See the Pathname expansion section for additional rules that apply in pathname expansion.

Arithmetic expressions

Arithmetic expressions in arithmetic expansion are similar to C expressions. They can include numbers, variables, operators, and parentheses.

Numeric constants

Numeric constants can be:

• Decimal, written as-is (e.g., 42)
• Octal, starting with 0 (e.g., 042)
• Hexadecimal, starting with 0x or 0X (e.g., 0x2A)

$ echo $((42))   # decimal
42
$ echo $((042))  # octal
34
$ echo $((0x2A)) # hexadecimal
42

All integers are signed 64-bit values, ranging from -9223372036854775808 to 9223372036854775807.

C-style integer suffixes (U, L, LL, etc.) are not supported.

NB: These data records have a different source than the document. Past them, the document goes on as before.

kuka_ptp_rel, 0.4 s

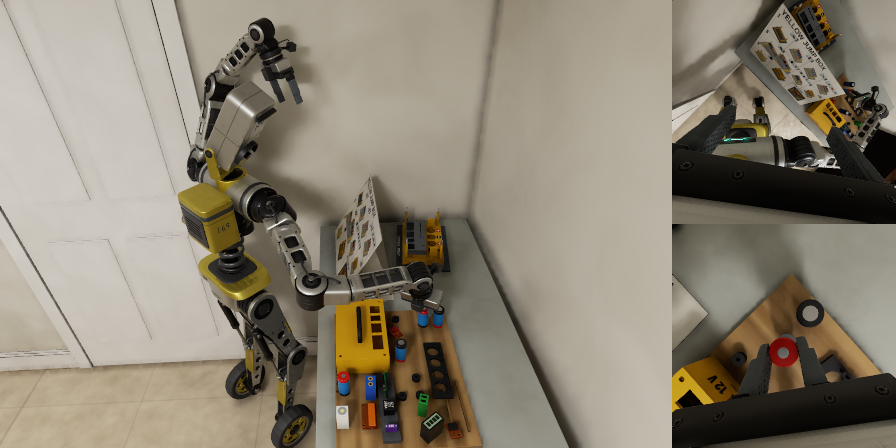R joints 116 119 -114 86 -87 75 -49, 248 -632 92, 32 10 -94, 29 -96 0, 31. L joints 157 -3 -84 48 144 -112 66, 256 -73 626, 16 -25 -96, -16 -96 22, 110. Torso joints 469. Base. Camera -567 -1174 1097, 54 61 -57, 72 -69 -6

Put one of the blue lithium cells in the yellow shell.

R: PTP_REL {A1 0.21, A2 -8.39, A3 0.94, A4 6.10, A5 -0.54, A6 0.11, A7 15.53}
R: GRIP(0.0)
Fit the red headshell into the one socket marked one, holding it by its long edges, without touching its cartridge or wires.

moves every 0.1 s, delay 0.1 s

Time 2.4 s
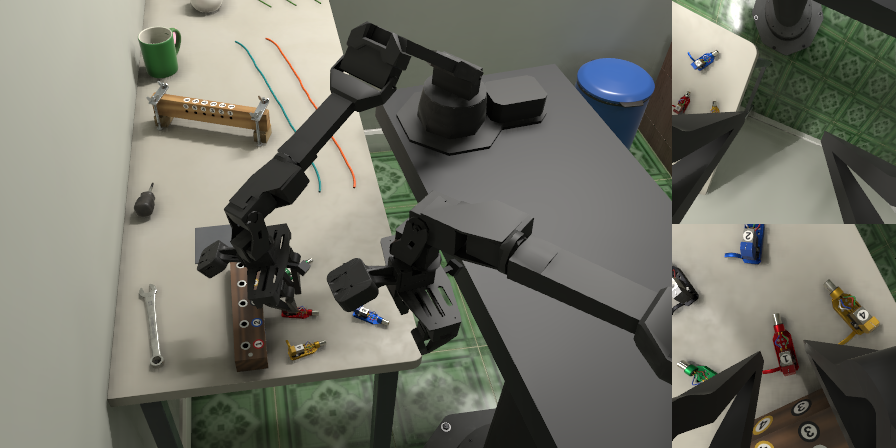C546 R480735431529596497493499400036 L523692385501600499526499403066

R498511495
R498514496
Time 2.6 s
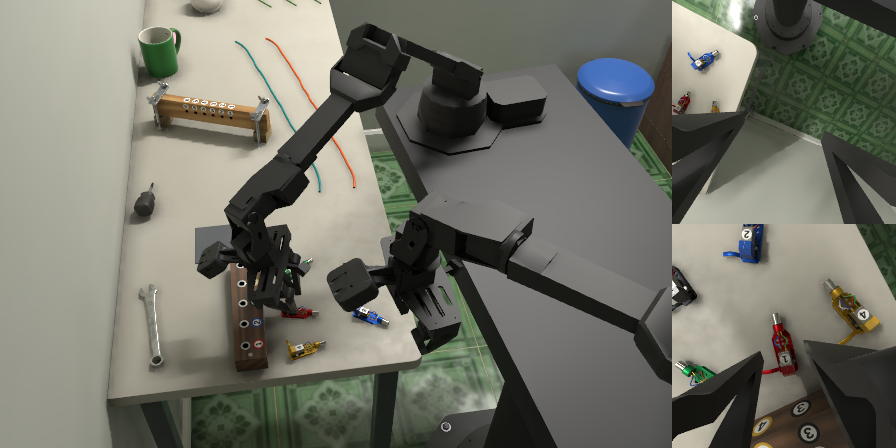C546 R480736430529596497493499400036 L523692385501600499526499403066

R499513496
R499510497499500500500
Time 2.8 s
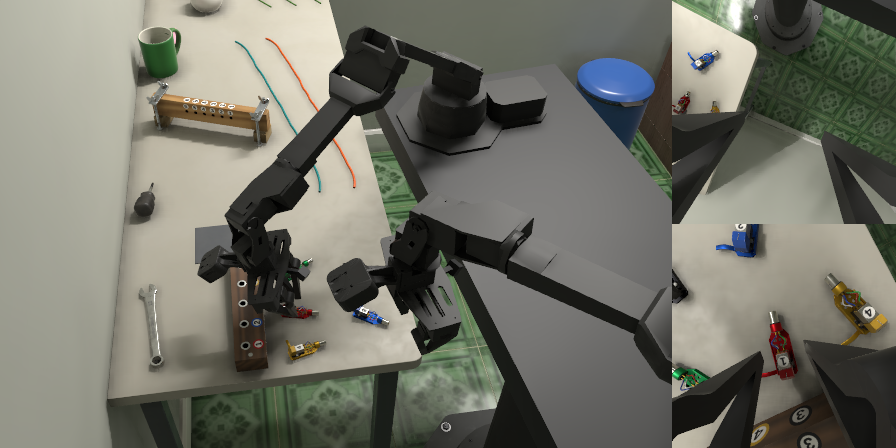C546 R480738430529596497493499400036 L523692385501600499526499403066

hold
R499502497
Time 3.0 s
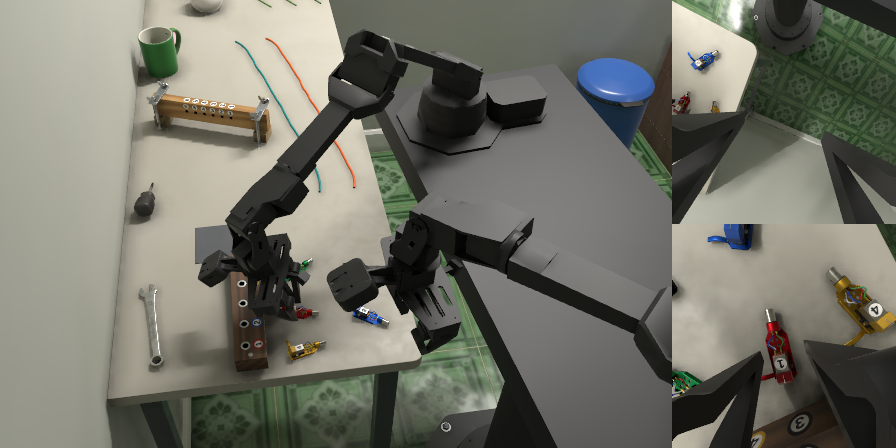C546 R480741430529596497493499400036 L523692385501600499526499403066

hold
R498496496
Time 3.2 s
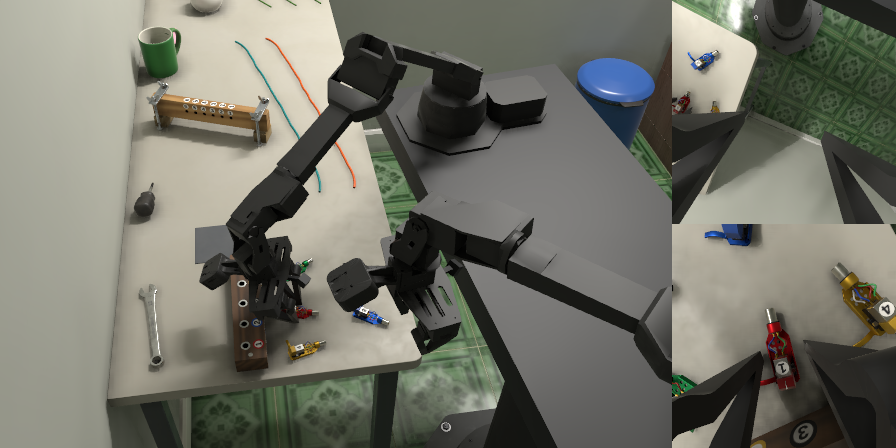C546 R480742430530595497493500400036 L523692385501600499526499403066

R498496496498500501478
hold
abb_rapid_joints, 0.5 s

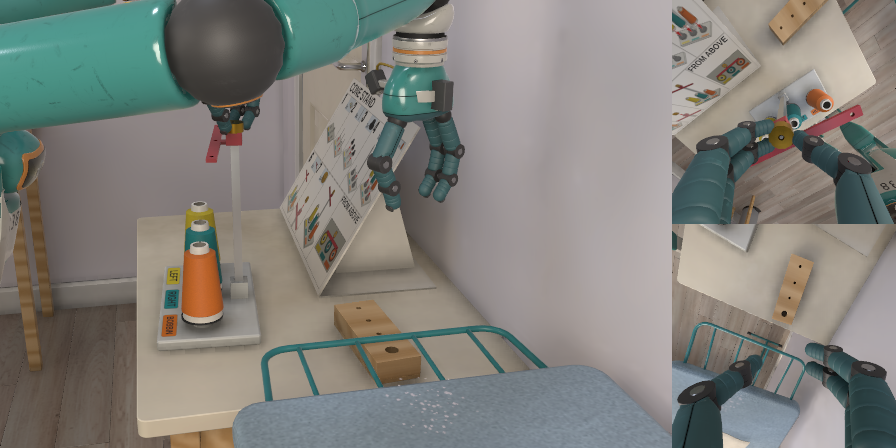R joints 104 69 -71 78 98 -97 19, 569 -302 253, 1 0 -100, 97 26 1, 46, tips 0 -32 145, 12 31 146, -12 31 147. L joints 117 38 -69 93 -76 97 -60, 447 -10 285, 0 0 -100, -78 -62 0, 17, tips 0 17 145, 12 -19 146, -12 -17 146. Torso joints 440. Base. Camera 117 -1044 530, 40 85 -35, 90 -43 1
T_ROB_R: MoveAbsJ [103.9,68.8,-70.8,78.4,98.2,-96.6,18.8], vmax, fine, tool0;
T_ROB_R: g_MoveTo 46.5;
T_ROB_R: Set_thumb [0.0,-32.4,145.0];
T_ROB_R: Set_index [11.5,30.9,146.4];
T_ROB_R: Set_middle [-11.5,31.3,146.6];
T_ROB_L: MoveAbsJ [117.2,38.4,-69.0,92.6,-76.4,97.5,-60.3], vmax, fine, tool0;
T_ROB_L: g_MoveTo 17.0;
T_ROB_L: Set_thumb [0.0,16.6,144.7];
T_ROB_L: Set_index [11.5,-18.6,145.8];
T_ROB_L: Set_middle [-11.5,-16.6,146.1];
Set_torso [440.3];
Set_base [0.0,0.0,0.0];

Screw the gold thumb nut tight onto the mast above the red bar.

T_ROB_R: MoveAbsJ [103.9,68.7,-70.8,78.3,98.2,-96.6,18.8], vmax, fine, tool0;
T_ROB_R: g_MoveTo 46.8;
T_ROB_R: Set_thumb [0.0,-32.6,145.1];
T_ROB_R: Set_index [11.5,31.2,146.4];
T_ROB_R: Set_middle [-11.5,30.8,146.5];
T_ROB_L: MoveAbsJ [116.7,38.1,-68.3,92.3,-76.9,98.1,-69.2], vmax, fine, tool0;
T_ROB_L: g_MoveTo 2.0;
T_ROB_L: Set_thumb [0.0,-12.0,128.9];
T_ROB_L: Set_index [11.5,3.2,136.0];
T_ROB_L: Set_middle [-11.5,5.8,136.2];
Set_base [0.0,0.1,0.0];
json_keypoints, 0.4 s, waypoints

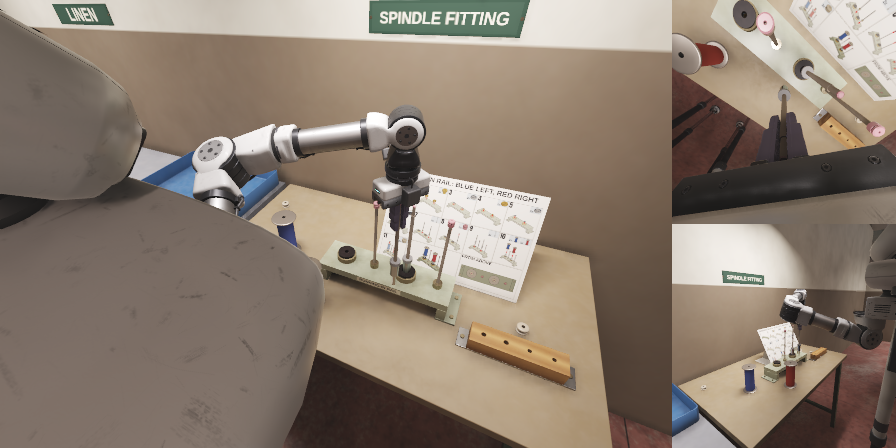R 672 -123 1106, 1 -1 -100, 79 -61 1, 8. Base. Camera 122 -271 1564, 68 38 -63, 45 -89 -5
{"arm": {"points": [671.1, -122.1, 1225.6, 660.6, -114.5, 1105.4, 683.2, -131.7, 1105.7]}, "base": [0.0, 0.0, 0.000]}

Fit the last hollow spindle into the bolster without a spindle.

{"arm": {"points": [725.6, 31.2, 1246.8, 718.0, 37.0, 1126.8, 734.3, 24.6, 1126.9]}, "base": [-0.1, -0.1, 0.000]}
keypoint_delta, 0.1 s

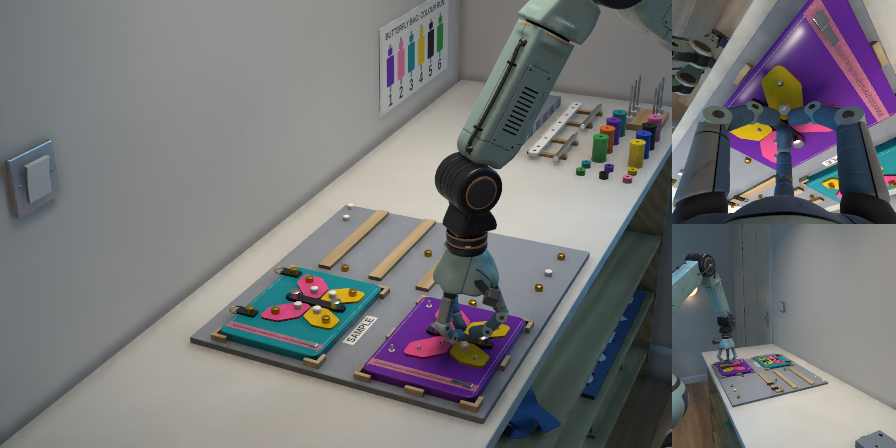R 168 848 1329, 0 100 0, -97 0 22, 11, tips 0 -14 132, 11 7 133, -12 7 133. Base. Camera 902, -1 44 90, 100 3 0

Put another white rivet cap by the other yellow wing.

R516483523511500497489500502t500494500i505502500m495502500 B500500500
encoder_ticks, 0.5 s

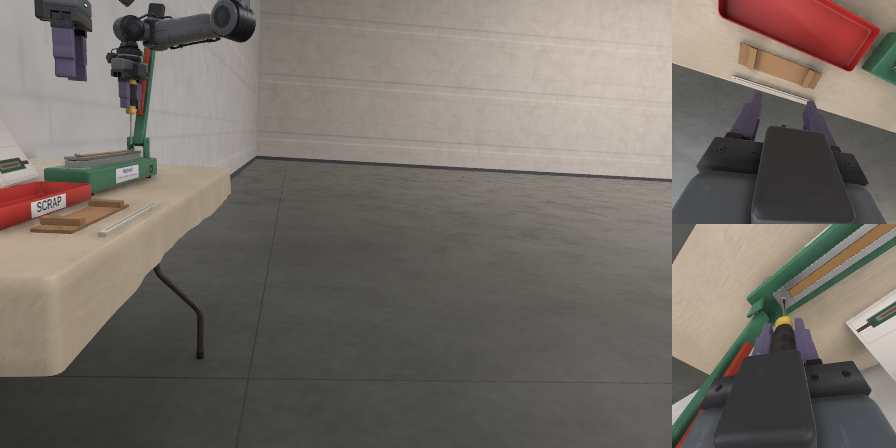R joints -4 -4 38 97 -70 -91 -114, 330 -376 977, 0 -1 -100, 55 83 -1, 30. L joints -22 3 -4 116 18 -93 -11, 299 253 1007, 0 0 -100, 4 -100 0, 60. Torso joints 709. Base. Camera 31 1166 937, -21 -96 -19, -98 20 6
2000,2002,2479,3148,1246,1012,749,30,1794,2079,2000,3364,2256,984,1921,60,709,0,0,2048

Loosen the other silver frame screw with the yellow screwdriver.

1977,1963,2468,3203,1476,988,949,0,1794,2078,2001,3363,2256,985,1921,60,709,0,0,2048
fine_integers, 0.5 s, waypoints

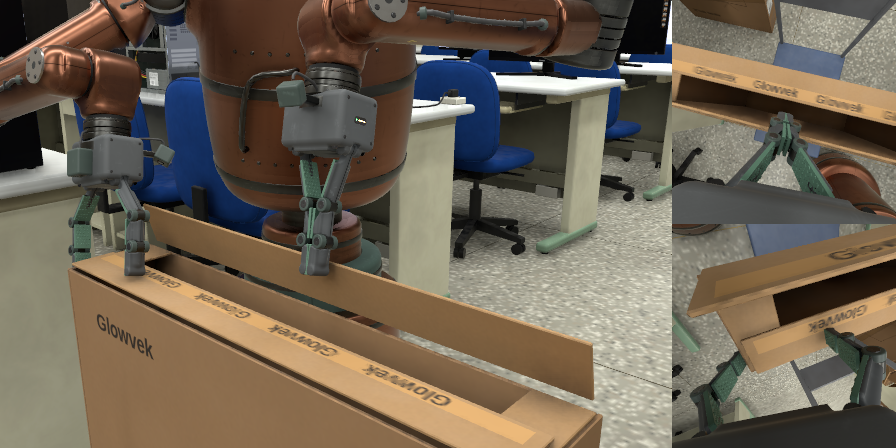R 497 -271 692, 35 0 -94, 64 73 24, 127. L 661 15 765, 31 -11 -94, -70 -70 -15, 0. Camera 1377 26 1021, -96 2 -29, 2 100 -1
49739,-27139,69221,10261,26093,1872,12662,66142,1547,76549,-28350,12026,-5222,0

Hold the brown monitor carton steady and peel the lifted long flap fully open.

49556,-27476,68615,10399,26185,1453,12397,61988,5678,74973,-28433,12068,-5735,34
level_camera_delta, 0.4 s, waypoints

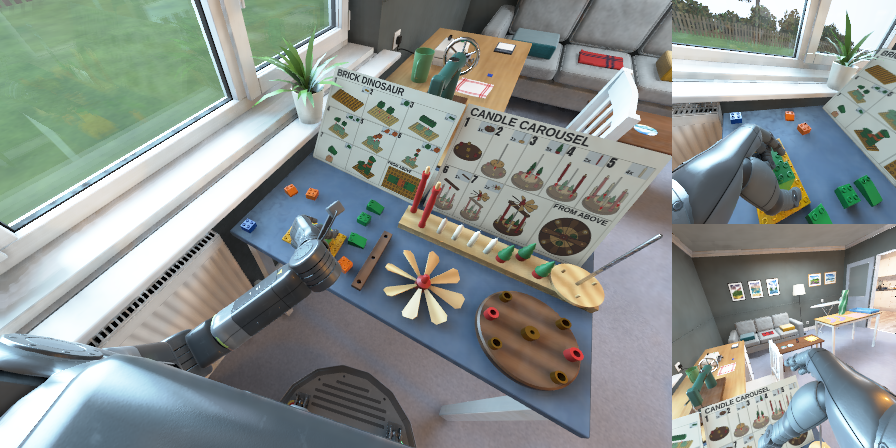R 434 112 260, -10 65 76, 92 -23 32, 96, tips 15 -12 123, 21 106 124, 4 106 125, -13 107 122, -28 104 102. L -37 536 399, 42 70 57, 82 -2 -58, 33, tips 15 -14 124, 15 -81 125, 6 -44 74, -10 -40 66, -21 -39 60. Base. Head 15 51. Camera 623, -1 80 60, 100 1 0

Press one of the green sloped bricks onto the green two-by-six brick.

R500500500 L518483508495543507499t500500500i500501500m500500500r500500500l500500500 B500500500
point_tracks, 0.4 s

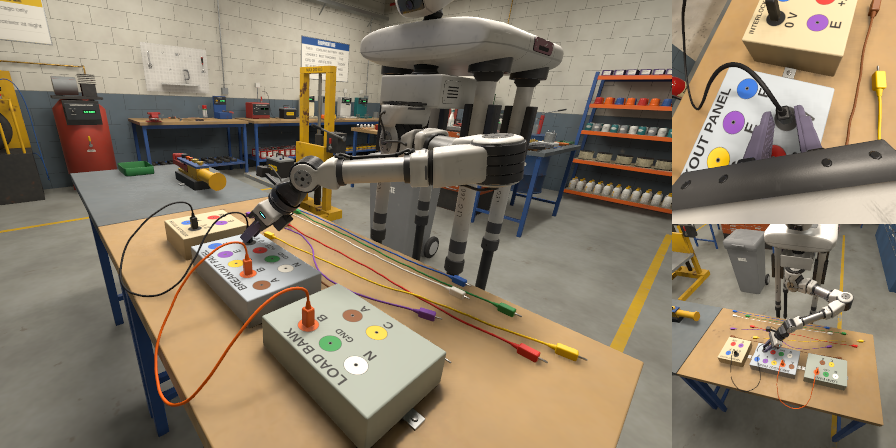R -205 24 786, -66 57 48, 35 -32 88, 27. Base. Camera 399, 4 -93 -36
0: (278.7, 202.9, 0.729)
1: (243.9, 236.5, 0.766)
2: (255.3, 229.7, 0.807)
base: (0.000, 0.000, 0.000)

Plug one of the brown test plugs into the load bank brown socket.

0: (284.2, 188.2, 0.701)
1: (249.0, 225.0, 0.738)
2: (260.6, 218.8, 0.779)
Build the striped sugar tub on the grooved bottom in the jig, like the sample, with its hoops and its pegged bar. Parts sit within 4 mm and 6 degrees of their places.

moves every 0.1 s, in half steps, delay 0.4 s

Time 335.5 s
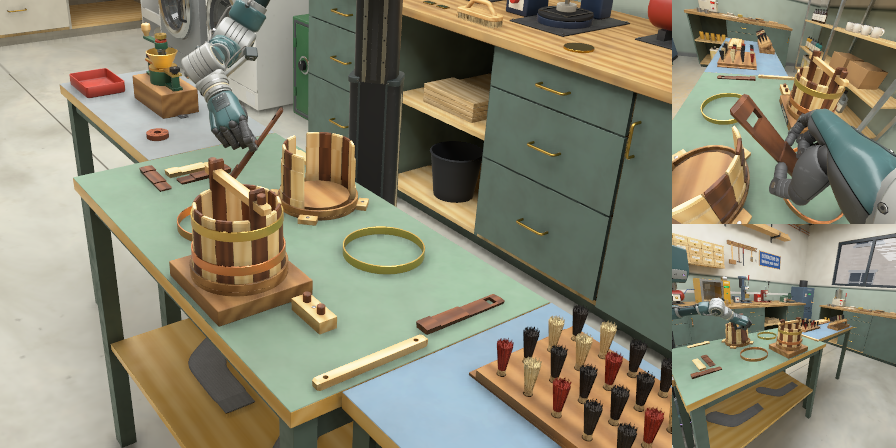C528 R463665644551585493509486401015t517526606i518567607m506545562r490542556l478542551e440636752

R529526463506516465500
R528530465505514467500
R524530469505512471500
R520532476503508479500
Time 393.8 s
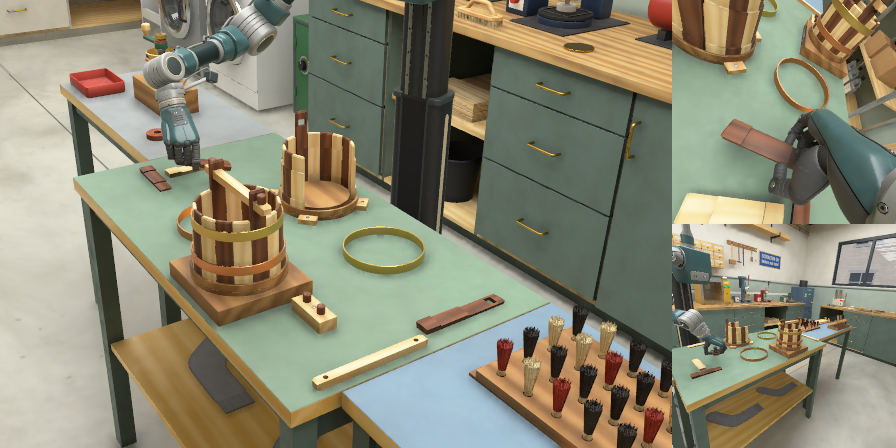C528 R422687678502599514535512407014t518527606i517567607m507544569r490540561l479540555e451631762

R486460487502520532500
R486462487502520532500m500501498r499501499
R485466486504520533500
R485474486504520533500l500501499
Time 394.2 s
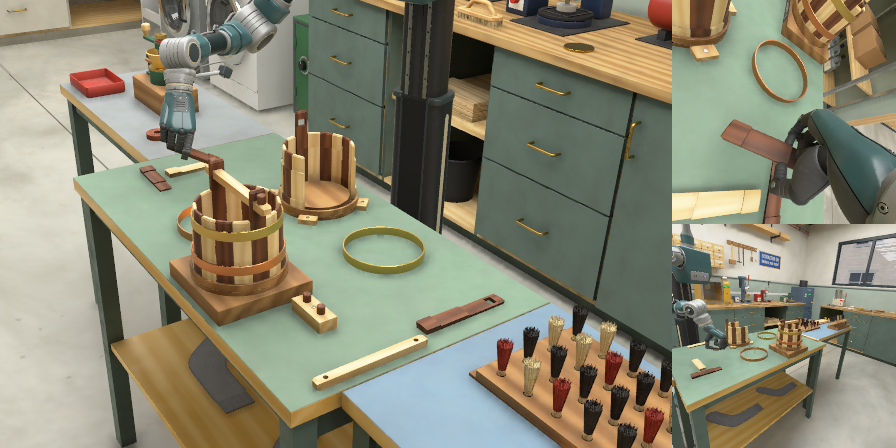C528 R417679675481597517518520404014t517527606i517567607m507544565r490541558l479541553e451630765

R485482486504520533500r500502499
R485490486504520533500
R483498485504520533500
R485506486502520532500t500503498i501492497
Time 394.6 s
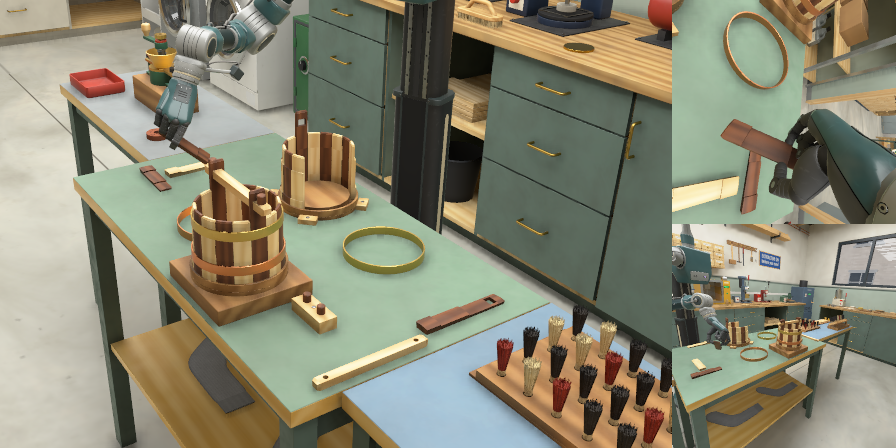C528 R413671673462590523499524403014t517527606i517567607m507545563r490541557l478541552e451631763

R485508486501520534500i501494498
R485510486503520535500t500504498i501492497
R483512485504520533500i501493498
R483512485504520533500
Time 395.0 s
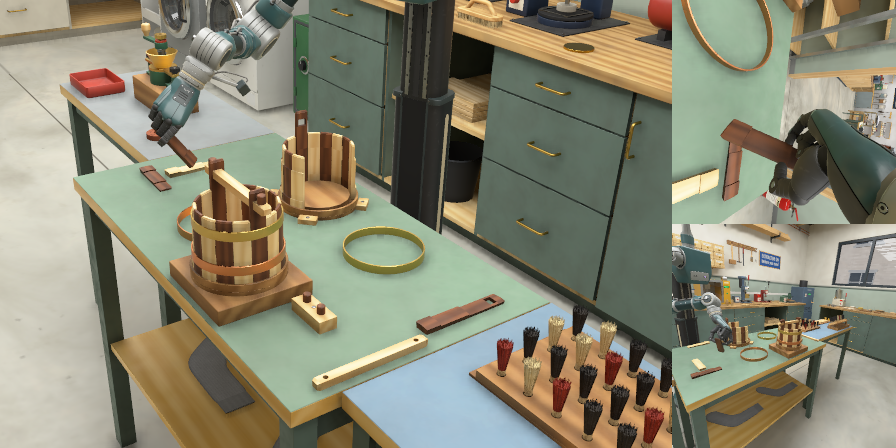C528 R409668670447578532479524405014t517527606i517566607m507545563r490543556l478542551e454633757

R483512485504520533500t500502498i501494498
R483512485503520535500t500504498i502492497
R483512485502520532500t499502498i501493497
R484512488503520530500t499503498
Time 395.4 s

Floating-point constants are not supported, but may be added in the future.

Variables

Variable names consist of Unicode alphanumerics and ASCII underscores, but cannot start with an ASCII digit. Variables must have numeric values.

$ a=5 b=10
$ echo $((a + b))
15

If a variable is unset and the nounset shell option is off, it is treated as zero:

$ unset x; set +o nounset
$ echo $((x + 3))
3

If the nounset option is on, an error occurs when trying to use an unset variable:

$ unset x; set -o nounset
$ echo $((x + 3))
error: cannot expand unset parameter
 --> <arithmetic_expansion>:1:1
  |
1 | x + 3
  | ^ parameter `x` is not set
  |
 ::: <stdin>:2:6
  |
2 | echo $((x + 3))
  |      ---------- info: arithmetic expansion appeared here
  |
  = info: unset parameters are disallowed by the nounset option

If a variable has a non-numeric value, an error occurs.

$ x=foo
$ echo $((x + 3))
error: error evaluating the arithmetic expansion
 --> <arithmetic_expansion>:1:1
  |
1 | x + 3
  | ^ invalid variable value: "foo"
  |
 ::: <stdin>:2:6
  |
2 | echo $((x + 3))
  |      ---------- info: arithmetic expansion appeared here
  |

Currently, variables in arithmetic expressions must have a single numeric value. In the future, more complex values may be supported.

Operators

The following operators are supported, in order of precedence:

1. ( ) – grouping
2. Postfix:
   • ++ – increment
   • -- – decrement
3. Prefix:
   • + – no-op
   • - – numeric negation
   • ~ – bitwise negation
   • ! – logical negation
   • ++ – increment
   • -- – decrement
4. Binary (left associative):
   • * – multiplication
   • / – division
   • % – modulus
5. Binary (left associative):
   • + – addition
   • - – subtraction
6. Binary (left associative):
   • << – left shift
   • >> – right shift
7. Binary (left associative):
   • < – less than
   • <= – less than or equal to
   • > – greater than
   • >= – greater than or equal to
8. Binary:
   • == – equal to
   • != – not equal to
9. Binary:
   • & – bitwise and
10. Binary:
    • | – bitwise or
11. Binary:
    • ^ – bitwise xor
12. Binary:
    • && – logical and
13. Binary:
    • || – logical or
14. Ternary (right associative):
    • ? : – conditional expression
15. Binary (right associative):
    • = – assignment
    • += – addition assignment
    • -= – subtraction assignment
    • *= – multiplication assignment
    • /= – division assignment
    • %= – modulus assignment
    • <<= – left shift assignment
    • >>= – right shift assignment
    • &= – bitwise and assignment
    • |= – bitwise or assignment
    • ^= – bitwise xor assignment

Other operators, such as sizeof, are not supported.